As the bulk Lorentz factor $\Gamma$ tends to infinity, the energy release becomes arbitrarily slow. This is also understood by noting that for $\Gamma\rightarrow\infty$, the electromagnetic field of the outflow in the observer frame becomes indistinguishable from a pure EM wave in vacuum, whose energy content is conserved.

The relativistic Alfvén speed is (e.g. Jackson 1999)

\begin{displaymath}v_{\rm A}=\frac{c v_{\rm B}}{(c^2+v_{\rm B}^2)^{1/2}}, \end{displaymath} (58)

where $v_{\rm B}=B/(4\pi\rho)^{1/2}$ is the nonrelativistic Alfvén speed.

Let the ratio of magnetic energy flux (Poynting flux) to kinetic energy flux be $\xi$:

\begin{displaymath}\xi = \frac{B^2}{4\pi\Gamma\rho c^2} = \frac{B^{\prime 2}}{4\pi\rho' c^2}\cdot \end{displaymath} (59)

Hence

\begin{displaymath}v'_{\rm A}/c=(1+1/\xi)^{-1/2}. \end{displaymath} (60)

For the models discussed above, $\xi\sim O(1)$. As long as the magnetic energy density has not decayed by internal MHD processes, the comoving Alfvén speed is thus of the order of the speed of light.

The magnetic dissipation radius, the distance $r_{\rm r}$ from the source where magnetic energy release becomes important, is thus of the order

 
$\displaystyle r_{\rm r}$ = $\displaystyle c\tau_{\rm r} =\frac{\pi c}{\epsilon\Omega}\Gamma^2 (1+1/\xi)^{1/2} \quad\mbox{(perp. rotator)}$ (61)
  = $\displaystyle 2~10^{12}\,{\rm cm}\cdot\Omega_4^{-1} \left(\frac{\Gamma}{300}\right)^2 \frac{1}{\epsilon_{-1}} (1+1/\xi)^{1/2}.$ (62)

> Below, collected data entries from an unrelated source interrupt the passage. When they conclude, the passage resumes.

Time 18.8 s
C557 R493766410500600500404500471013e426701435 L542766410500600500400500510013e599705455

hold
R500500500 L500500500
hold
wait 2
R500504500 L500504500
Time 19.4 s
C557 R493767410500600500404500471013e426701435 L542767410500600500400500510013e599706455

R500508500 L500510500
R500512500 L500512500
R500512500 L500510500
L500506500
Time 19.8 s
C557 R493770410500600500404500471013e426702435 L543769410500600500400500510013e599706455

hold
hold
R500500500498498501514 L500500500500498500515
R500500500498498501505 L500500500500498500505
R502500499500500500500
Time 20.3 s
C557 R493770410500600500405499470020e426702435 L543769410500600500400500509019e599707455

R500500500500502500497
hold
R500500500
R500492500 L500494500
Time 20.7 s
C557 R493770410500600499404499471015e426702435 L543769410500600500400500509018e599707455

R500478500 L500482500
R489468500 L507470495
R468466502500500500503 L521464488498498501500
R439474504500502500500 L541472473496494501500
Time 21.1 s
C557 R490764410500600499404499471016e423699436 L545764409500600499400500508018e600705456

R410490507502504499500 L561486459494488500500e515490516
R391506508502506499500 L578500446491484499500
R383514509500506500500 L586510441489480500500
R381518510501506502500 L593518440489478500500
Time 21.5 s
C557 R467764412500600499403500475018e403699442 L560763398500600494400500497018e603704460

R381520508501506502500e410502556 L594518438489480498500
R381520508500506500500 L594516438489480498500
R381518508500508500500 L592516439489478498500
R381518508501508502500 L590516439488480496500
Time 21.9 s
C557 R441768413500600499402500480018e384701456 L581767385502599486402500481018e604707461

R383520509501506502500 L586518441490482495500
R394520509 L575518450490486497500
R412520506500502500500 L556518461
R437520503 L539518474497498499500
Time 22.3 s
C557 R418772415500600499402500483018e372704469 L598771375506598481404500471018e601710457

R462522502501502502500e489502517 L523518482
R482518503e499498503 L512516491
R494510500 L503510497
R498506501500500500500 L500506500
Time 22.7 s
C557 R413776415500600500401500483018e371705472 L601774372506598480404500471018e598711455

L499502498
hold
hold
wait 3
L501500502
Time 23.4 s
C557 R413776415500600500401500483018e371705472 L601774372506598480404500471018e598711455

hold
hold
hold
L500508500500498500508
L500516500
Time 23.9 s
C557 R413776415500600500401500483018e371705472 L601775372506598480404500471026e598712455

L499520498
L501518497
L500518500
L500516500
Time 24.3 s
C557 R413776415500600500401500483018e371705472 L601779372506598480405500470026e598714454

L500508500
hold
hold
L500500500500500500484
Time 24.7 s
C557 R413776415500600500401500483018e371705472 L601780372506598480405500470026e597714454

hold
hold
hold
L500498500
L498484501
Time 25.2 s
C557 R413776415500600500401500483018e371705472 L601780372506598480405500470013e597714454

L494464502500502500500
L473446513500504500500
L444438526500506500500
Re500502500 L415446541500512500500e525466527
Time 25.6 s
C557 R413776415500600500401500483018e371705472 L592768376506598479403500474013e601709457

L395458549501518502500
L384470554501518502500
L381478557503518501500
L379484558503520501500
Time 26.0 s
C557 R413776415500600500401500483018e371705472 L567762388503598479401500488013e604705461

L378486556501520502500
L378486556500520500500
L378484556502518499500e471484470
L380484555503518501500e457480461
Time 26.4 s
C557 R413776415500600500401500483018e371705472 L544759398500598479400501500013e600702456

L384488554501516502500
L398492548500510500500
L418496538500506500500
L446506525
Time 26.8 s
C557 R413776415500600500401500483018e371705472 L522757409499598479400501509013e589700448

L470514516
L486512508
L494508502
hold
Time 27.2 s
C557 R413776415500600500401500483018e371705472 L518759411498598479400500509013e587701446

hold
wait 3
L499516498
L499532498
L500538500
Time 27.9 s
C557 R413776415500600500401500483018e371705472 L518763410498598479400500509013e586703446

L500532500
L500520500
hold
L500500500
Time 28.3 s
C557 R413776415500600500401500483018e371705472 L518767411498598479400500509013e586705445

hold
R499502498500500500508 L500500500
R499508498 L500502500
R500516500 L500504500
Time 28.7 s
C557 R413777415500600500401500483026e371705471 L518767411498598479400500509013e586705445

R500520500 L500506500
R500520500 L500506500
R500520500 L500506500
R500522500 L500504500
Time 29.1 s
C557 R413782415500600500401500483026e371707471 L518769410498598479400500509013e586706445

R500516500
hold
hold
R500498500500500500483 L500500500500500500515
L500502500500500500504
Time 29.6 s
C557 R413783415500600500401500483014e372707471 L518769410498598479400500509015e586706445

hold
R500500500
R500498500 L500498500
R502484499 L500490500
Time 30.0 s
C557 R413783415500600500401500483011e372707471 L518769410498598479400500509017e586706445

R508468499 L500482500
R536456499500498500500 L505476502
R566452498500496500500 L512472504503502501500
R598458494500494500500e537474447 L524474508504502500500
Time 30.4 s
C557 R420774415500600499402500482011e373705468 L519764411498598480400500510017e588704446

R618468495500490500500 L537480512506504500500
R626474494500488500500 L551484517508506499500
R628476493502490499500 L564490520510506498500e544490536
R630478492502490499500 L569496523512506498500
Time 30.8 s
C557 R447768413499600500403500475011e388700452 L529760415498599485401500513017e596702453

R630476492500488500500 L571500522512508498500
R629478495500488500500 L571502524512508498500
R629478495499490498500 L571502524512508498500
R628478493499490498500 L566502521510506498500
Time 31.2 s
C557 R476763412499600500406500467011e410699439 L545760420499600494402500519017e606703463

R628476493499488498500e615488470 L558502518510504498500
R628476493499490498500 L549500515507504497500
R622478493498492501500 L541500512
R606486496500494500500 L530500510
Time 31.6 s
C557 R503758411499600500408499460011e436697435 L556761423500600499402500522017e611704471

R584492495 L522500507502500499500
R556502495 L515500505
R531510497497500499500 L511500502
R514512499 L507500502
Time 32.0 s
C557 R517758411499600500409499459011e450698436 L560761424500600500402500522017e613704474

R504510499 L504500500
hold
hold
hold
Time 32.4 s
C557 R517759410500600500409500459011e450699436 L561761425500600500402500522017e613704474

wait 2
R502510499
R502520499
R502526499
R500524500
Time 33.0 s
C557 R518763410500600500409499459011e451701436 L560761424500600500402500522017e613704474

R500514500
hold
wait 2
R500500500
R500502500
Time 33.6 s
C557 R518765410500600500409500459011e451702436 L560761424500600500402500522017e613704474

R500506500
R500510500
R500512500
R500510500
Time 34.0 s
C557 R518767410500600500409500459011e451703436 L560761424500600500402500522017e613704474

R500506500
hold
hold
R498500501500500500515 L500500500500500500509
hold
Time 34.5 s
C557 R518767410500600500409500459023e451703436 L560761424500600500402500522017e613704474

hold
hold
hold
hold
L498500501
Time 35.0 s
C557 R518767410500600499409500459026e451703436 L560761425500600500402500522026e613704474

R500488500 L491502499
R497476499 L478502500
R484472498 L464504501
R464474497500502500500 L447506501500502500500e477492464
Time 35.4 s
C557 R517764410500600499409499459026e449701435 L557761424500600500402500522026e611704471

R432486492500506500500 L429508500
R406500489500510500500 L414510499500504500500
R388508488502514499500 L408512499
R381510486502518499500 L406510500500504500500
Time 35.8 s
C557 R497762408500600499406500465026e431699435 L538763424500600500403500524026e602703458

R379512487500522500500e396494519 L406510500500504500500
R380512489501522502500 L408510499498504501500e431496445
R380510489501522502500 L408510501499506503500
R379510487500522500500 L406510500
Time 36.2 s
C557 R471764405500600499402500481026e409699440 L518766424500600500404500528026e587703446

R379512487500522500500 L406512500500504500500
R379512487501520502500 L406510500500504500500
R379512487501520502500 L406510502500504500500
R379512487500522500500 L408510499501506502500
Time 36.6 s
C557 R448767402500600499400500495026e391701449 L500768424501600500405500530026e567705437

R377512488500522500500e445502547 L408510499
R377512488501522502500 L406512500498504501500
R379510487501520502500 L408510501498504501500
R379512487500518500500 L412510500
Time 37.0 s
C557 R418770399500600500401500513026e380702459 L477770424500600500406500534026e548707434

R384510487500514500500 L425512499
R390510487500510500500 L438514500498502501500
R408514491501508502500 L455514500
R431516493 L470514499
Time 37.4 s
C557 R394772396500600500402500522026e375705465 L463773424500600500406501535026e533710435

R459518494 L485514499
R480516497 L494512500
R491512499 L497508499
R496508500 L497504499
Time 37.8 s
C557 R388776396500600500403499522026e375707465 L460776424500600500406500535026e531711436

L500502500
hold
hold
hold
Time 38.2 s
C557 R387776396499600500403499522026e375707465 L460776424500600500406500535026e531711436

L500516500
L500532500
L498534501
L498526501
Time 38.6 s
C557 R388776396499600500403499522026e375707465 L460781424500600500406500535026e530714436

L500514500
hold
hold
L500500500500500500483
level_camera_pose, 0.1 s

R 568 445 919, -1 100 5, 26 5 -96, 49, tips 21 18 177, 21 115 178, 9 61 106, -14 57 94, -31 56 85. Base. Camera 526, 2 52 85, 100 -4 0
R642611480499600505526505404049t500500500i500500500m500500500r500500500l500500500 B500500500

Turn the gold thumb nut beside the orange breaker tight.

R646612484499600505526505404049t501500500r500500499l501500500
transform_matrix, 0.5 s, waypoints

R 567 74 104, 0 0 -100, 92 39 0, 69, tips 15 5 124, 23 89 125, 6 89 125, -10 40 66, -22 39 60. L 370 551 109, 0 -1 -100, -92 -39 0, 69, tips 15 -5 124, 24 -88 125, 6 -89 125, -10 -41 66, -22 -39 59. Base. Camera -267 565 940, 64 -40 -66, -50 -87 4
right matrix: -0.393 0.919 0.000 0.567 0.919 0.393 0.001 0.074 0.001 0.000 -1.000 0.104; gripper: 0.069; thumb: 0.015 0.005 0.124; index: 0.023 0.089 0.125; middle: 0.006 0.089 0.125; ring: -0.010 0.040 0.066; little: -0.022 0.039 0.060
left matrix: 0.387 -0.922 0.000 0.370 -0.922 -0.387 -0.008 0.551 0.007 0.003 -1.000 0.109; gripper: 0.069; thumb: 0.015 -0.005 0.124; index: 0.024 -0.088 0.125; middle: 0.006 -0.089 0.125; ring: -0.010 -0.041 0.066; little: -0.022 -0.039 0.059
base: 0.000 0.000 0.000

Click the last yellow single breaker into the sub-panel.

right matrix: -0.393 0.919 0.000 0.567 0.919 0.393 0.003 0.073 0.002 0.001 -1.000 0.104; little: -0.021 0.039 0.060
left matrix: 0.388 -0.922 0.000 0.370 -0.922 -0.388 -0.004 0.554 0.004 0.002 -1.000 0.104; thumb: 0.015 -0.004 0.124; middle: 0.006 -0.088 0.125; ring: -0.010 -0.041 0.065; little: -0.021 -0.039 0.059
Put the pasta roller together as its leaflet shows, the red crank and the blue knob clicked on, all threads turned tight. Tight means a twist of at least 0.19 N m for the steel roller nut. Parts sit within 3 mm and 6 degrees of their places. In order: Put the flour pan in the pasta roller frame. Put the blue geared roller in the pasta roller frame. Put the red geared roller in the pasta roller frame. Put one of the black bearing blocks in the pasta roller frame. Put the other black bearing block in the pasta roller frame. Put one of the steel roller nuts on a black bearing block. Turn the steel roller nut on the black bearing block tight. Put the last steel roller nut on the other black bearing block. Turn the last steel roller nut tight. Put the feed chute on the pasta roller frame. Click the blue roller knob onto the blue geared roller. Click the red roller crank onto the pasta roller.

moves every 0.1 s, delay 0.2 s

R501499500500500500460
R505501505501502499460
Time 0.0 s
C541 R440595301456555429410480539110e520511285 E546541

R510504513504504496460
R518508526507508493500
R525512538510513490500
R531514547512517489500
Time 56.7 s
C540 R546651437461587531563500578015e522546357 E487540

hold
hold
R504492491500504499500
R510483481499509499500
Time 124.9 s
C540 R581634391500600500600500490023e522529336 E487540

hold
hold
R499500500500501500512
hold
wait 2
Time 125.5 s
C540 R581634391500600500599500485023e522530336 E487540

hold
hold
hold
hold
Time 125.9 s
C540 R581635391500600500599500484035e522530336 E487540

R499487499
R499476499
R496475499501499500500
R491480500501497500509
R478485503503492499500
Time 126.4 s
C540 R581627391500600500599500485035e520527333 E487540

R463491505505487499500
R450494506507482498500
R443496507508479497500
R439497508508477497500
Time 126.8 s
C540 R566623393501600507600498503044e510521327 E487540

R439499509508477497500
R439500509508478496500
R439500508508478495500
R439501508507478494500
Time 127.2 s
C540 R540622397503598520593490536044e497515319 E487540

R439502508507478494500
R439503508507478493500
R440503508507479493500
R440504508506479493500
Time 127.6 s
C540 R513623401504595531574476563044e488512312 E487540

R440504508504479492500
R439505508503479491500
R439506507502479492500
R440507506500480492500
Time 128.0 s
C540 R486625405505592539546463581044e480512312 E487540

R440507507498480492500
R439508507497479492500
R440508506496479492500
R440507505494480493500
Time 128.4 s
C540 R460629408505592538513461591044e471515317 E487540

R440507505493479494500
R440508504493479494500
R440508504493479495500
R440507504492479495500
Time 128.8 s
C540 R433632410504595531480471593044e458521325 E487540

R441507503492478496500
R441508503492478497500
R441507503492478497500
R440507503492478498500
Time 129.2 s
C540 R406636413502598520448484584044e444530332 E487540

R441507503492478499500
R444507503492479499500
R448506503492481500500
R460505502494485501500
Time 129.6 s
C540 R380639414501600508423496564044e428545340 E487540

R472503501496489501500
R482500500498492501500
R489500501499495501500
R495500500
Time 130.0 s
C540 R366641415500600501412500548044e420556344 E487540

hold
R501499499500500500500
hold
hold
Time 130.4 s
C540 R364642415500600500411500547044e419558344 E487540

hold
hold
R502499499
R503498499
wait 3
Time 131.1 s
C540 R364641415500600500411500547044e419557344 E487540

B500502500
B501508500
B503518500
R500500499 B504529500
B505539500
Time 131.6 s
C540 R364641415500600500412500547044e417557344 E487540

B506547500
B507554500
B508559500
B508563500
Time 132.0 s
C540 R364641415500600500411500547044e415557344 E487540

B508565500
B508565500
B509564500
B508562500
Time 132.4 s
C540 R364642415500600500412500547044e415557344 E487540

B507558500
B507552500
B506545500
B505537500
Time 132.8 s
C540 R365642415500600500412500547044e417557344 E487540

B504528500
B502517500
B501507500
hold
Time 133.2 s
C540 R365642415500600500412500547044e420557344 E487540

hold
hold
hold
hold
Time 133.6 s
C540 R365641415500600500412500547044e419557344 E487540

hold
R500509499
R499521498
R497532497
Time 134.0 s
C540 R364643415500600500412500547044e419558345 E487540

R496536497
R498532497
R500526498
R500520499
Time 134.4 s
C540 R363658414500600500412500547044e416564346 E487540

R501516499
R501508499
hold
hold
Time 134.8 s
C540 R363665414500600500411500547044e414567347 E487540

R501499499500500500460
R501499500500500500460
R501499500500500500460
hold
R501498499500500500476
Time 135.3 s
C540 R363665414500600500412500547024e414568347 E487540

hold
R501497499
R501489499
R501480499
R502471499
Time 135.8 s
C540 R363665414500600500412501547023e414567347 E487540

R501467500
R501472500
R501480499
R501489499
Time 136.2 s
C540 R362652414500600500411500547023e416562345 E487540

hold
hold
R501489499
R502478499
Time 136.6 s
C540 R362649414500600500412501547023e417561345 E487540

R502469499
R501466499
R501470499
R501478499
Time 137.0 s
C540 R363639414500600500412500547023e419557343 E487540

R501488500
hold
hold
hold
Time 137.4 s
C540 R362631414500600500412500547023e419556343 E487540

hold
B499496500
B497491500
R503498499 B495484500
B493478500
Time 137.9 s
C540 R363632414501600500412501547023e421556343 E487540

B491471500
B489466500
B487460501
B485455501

The length scale in the comoving frame, L', is equal to the wavelength $\lambda' = 2\pi c\Gamma/\Omega = 2\pi r_{\rm L}$ in the perpendicular rotator case) or the lateral scale, $L'=\theta r$ (in a collimated outflow).

5.2 Axisymmetric jet

For the case of an axisymmetric outflow along the rotation axis, the situation is a bit different. The length scale L of the magnetic field is now the jet radius, $L\approx\theta r$, where $\theta$ is the opening angle of the jet. Since this is measured perpendicular to the flow, it is the same in the lab and the comoving frame. In the comoving frame, the time for an Alfvén wave to communicate over this distance is $\tau'_{\rm A} = r\theta/v'_{\rm A}$, in the lab frame $\tau_{\rm A} = \Gamma r\theta/v_{\rm A}$. This is less than the time for the flow to reach a distance r, $t = r/\beta c\approx r/c$ if

\begin{displaymath}\theta < \frac{v'_{\rm A}}{\Gamma c} = \frac{1}{\Gamma(1+1/\xi)^{1/2}}\cdot \end{displaymath} (63)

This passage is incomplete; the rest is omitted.